London Daily

Focus on the big picture.
Wednesday, Jul 23, 2025

Boris Johnson stakes reputation on £12bn fix for health and social care

MPs likely to pass PM’s healthcare levy on Wednesday, pushing tax burden to record peacetime level

MPs are set to usher in a historic £12bn healthcare levy on Wednesday, pushing the tax burden to a record peacetime level as Boris Johnson stakes his political reputation on attempting to fix the creaking health and care systems.

Setting out the radical plan for a carved-out healthcare tax, Johnson willingly conceded that the 1.25 percentage point increase in national insurance contributions (NICs) – to be rebadged a health and social care levy – would break an explicit manifesto promise.

But Downing Street is gambling that presenting the plan as a response to the Covid pandemic, with emphasis on tackling the NHS backlog, will convince voters it is necessary.

“I’ll be absolutely frank with you – this levy will break our manifesto commitment. But a global pandemic wasn’t in our manifesto either,” Johnson said. He declined to rule out further tax increases later in the parliament.

Under the proposals, patients entering the social care system from October 2023 will not have to pay more than £86,000 over their lifetime. More means-tested support will also be provided for those with assets of between £20,000 and £100,000.

Keir Starmer, the Labour leader, attacked the proposals as “a sticking plaster over a gaping wound”, saying the revenue raised was too little to solve longstanding challenges in the NHS and social care, and a NICs increase was unfair on working families. But the prime minister taunted Labour for not putting forward its own proposals, saying that a “plan beats no plan”.

Paul Johnson, director of the Institute for Fiscal Studies thinktank, said the move would mean “taxes will reach their highest sustained level in the UK” in the coming years – underlining the extent to which the current government has ditched the Tories’ traditional role as the party of low taxes and a small state. He added that creating a new levy, instead of increasing income tax, “will mean yet more quite unnecessary complexity”.

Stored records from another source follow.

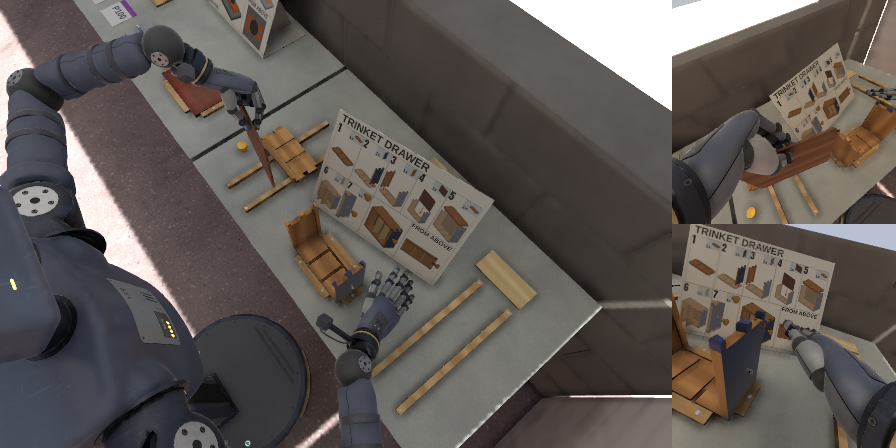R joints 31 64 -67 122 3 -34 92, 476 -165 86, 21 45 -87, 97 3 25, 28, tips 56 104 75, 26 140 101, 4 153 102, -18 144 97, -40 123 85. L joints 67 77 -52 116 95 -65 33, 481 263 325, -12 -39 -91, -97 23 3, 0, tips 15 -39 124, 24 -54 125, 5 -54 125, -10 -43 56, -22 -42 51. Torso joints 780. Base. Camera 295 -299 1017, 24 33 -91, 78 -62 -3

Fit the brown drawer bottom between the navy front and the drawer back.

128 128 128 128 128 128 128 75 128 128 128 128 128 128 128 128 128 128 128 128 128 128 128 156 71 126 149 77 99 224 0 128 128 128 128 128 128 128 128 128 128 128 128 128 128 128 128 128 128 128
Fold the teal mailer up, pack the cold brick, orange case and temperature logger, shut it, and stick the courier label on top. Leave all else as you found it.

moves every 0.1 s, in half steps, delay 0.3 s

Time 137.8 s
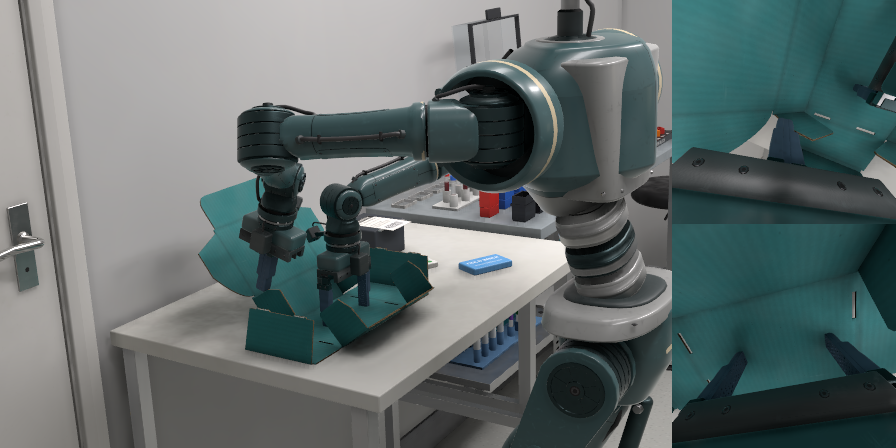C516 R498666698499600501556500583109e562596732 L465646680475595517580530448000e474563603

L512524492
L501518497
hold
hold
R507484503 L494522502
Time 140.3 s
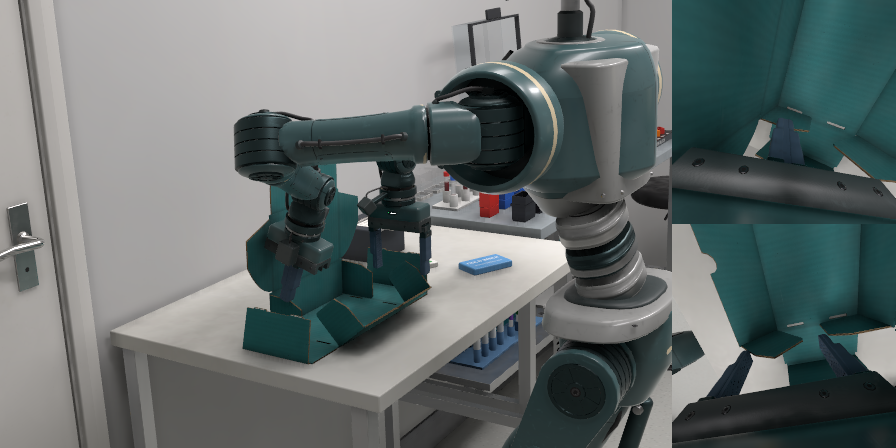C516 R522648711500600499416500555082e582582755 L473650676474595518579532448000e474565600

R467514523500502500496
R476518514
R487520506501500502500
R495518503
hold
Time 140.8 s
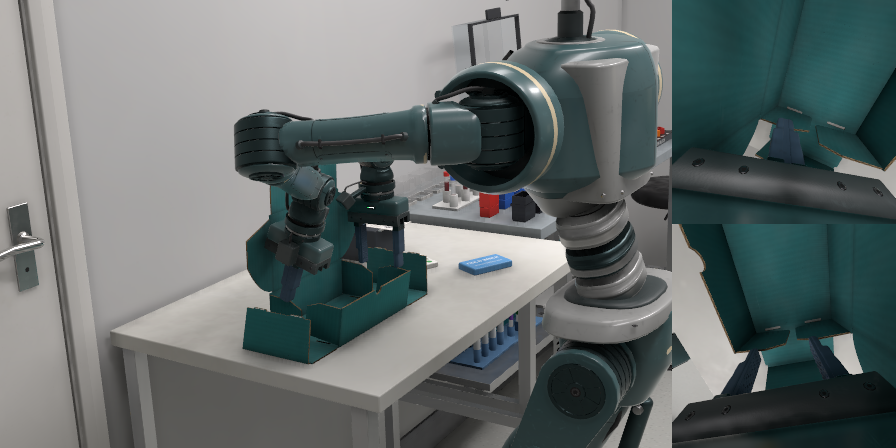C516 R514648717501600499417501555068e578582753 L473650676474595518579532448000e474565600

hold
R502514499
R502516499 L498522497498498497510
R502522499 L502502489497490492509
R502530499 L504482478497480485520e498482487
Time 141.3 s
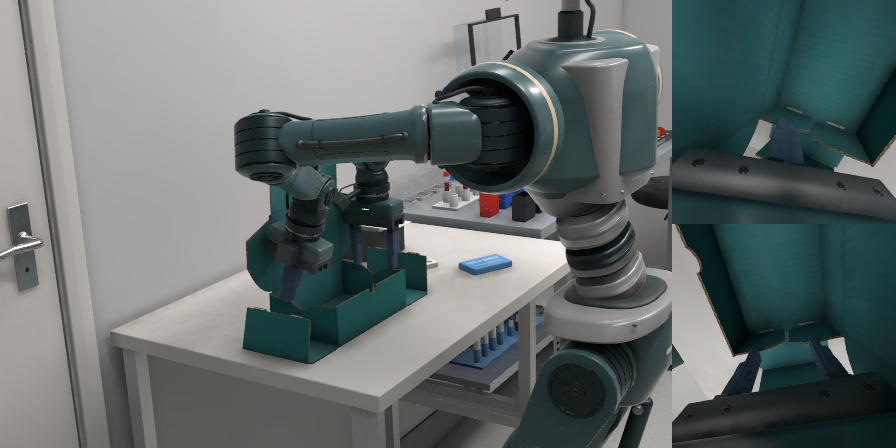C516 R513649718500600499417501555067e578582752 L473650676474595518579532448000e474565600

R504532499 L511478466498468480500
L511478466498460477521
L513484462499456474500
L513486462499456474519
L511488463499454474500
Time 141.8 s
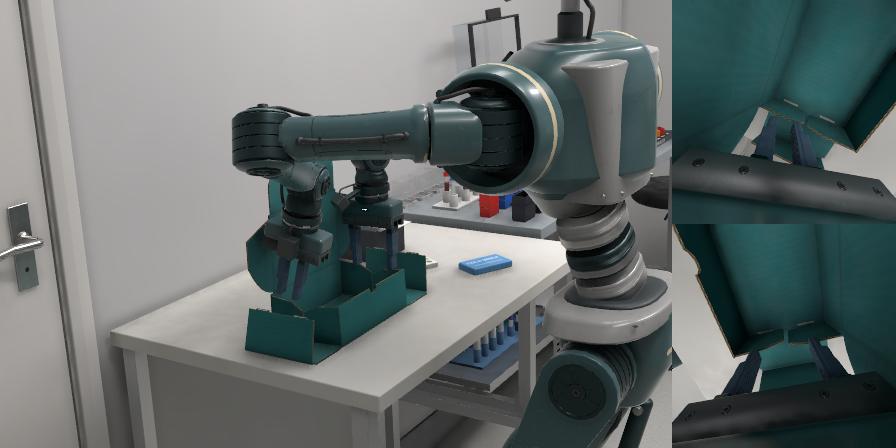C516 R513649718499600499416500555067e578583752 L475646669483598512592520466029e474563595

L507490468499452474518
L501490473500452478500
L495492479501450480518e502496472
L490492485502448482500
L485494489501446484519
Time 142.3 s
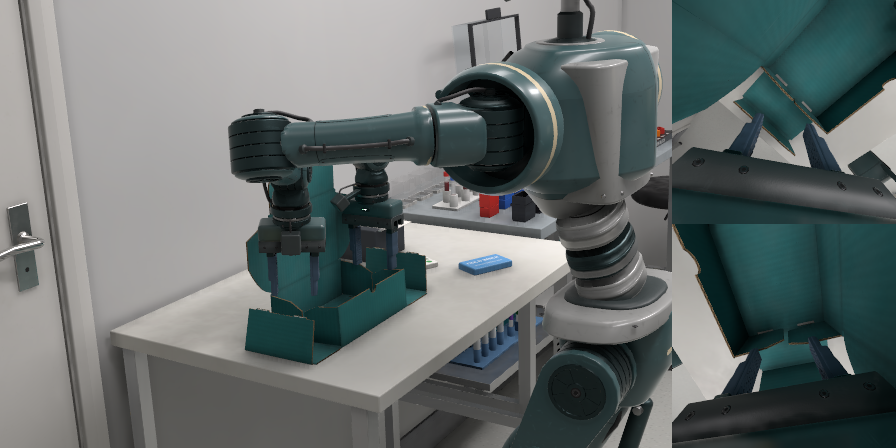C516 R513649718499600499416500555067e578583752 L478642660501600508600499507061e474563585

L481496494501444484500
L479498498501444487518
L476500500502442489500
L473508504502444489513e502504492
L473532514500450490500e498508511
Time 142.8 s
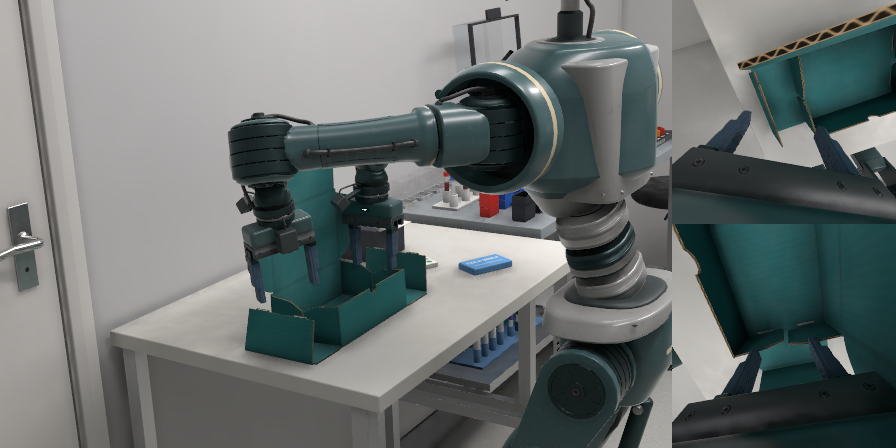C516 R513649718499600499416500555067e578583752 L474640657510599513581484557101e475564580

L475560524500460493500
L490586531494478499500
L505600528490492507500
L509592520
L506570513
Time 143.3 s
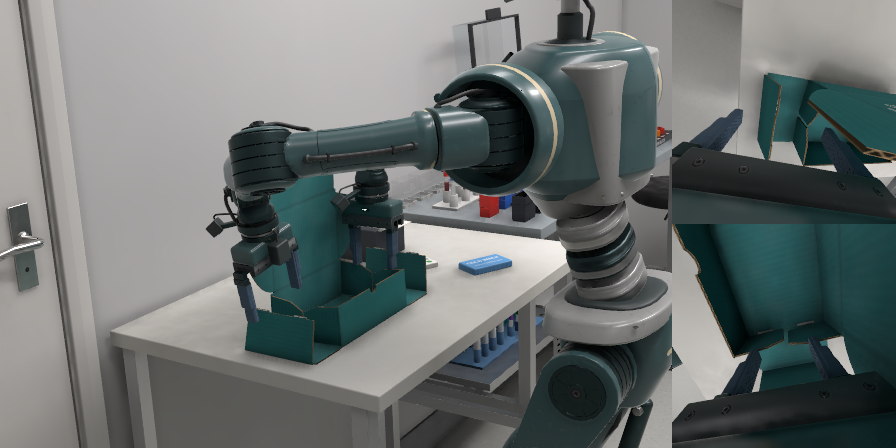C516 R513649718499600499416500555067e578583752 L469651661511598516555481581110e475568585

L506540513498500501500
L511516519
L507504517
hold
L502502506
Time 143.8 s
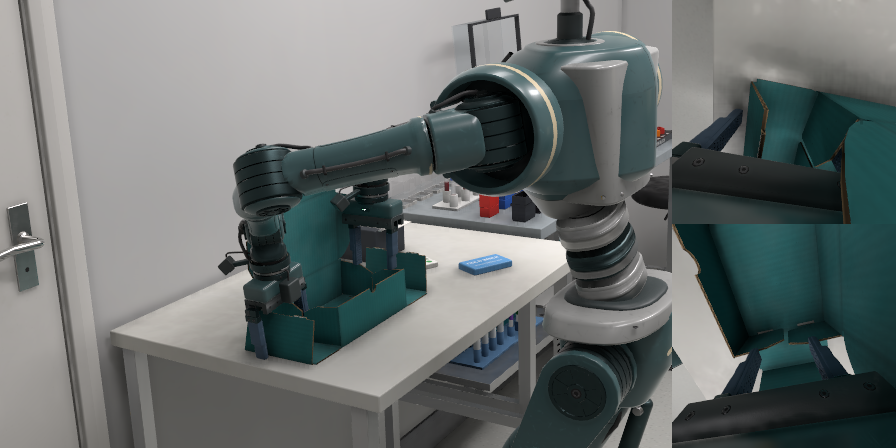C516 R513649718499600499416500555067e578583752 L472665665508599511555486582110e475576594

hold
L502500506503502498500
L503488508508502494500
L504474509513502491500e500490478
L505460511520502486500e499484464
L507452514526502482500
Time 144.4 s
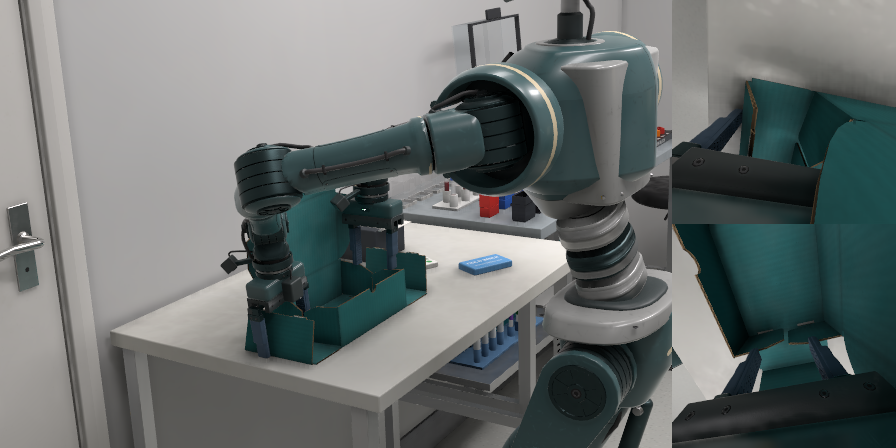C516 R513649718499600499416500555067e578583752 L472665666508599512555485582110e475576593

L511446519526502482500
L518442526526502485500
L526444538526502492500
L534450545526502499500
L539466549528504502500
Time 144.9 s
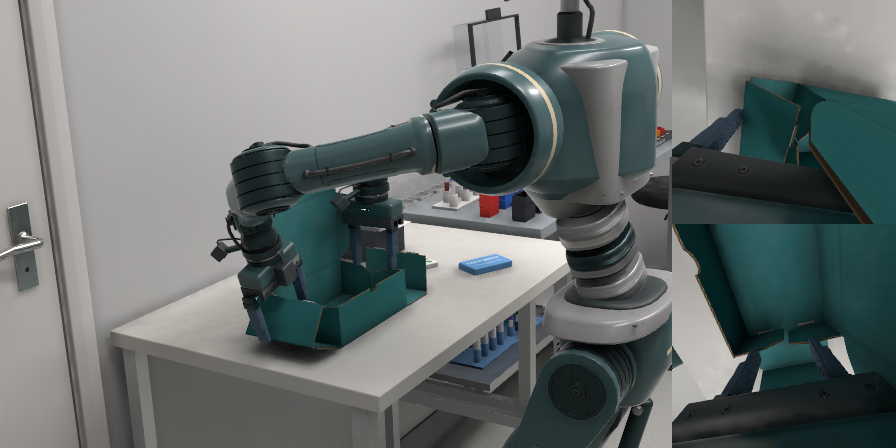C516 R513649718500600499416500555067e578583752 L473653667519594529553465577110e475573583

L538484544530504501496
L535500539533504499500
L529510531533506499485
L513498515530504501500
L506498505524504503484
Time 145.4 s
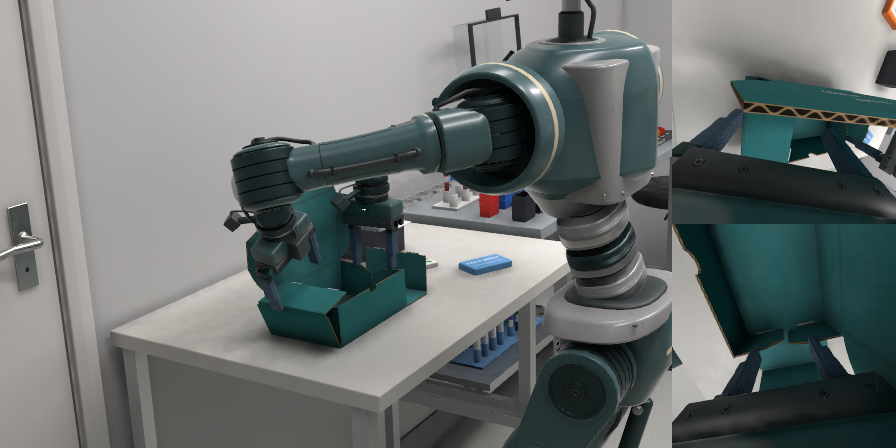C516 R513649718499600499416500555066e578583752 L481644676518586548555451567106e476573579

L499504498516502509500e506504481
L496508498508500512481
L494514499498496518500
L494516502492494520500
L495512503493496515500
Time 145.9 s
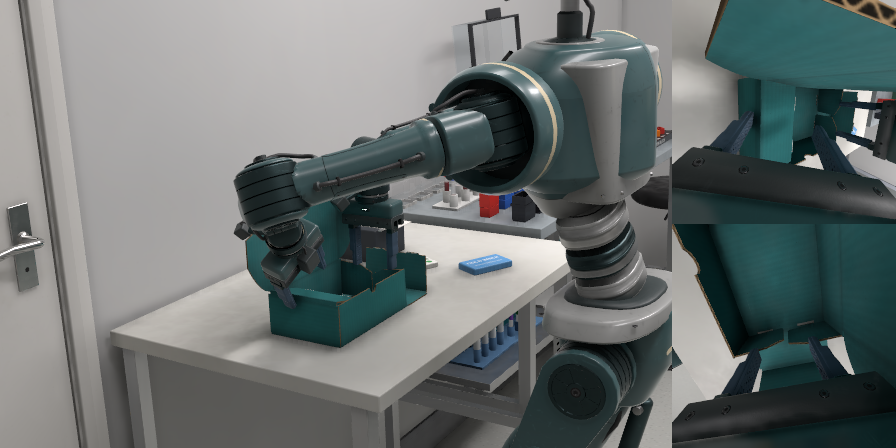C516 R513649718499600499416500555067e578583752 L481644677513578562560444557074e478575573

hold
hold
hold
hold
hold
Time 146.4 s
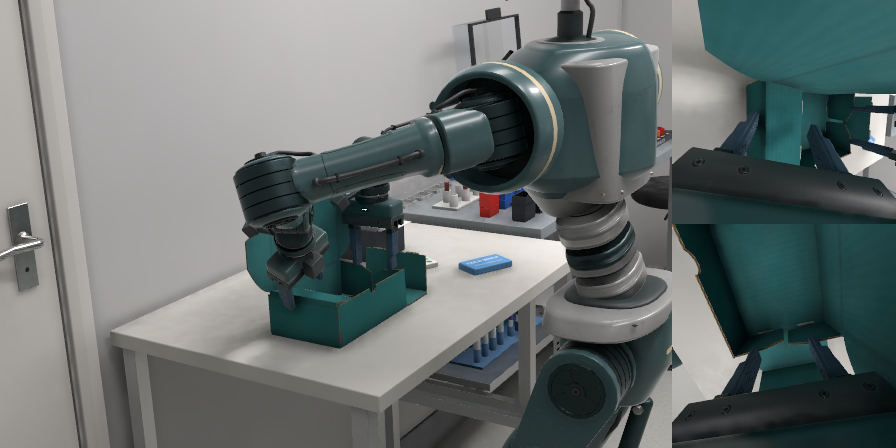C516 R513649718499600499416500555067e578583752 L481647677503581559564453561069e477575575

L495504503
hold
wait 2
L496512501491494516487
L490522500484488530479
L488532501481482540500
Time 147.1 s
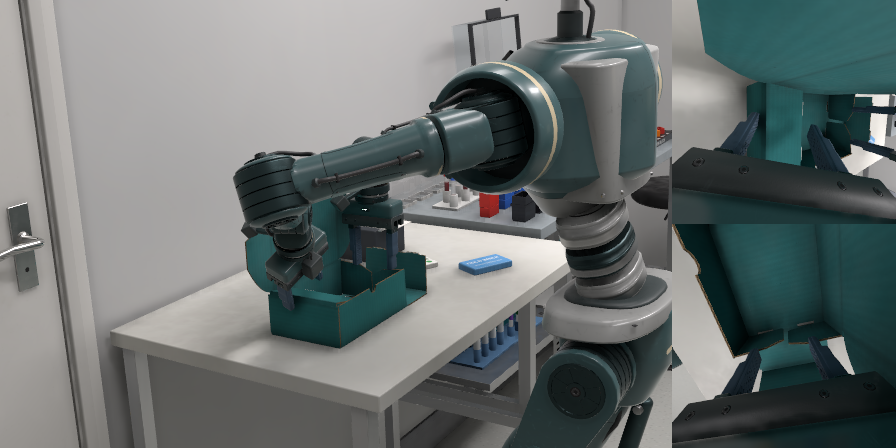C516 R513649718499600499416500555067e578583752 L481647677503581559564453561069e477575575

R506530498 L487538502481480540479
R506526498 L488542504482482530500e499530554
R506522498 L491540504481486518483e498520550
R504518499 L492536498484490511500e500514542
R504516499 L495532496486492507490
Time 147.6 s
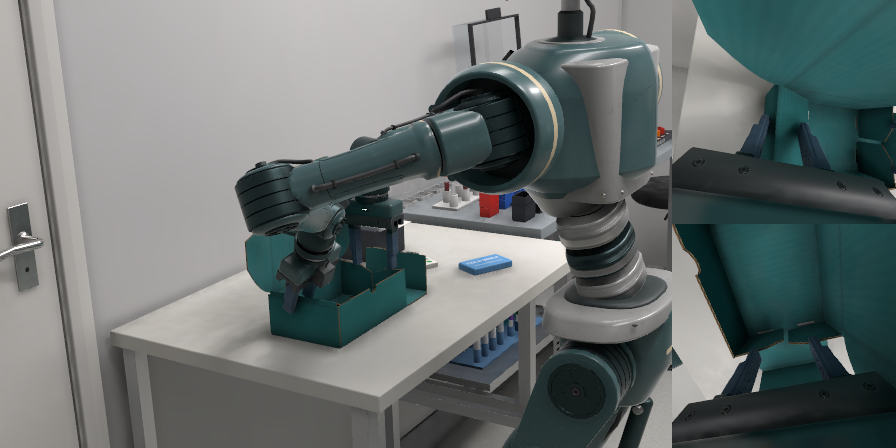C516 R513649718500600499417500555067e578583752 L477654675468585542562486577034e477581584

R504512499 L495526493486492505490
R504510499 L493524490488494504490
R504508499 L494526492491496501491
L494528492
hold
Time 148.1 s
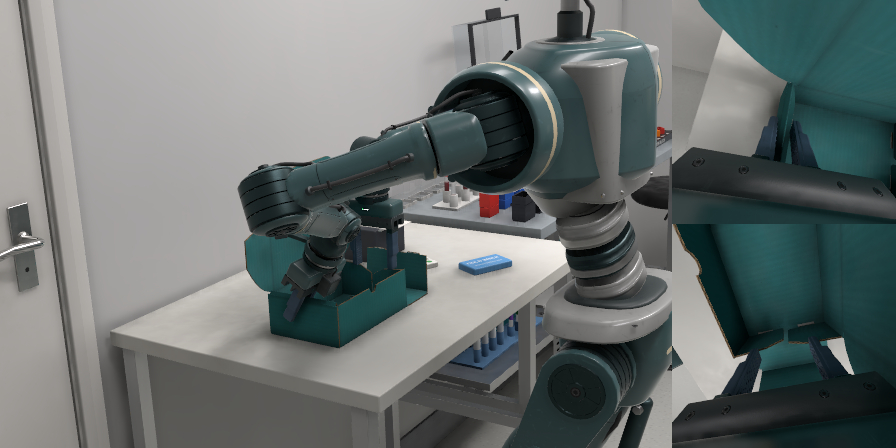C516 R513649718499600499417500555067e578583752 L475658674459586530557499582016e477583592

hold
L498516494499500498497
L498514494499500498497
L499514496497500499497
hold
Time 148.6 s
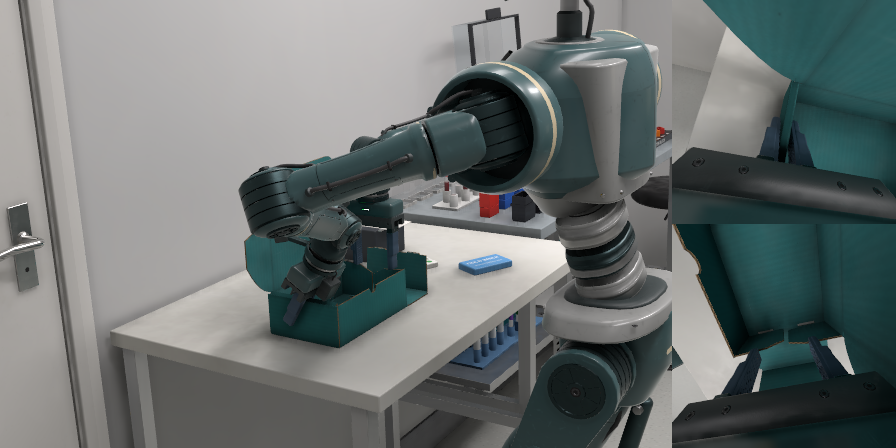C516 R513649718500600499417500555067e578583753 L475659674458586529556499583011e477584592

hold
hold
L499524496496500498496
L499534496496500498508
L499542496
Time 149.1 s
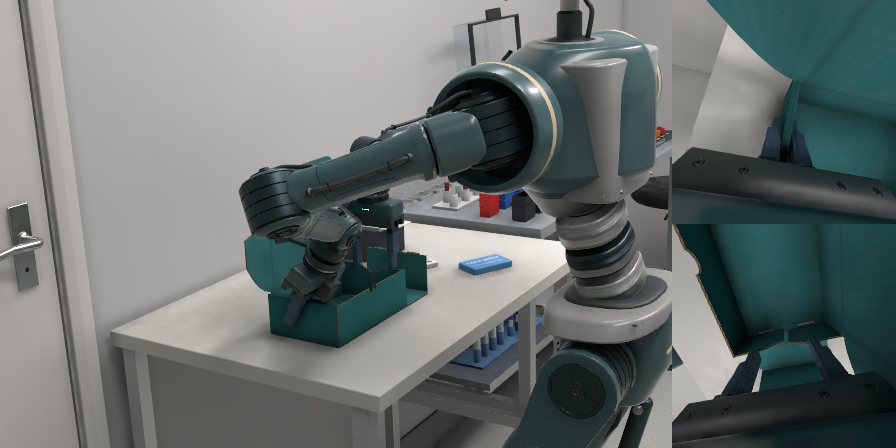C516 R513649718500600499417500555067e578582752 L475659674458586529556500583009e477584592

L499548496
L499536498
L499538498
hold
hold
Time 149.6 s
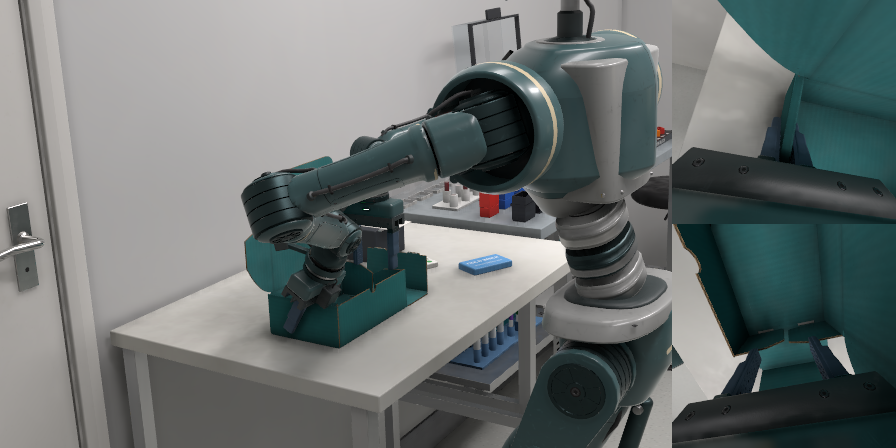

The free-market Adam Smith Institute condemned the plans as “morally bankrupt”, saying the government was asking “poorer workers to bail out millionaire property owners”. It condemned the plan as “a kick in the teeth for all the young working people of this country who have already been hard done by the pandemic”.

Meanwhile, social care providers and charities warned that the extra resources would not be sufficient to improve standards for the more than a million adults receiving social care.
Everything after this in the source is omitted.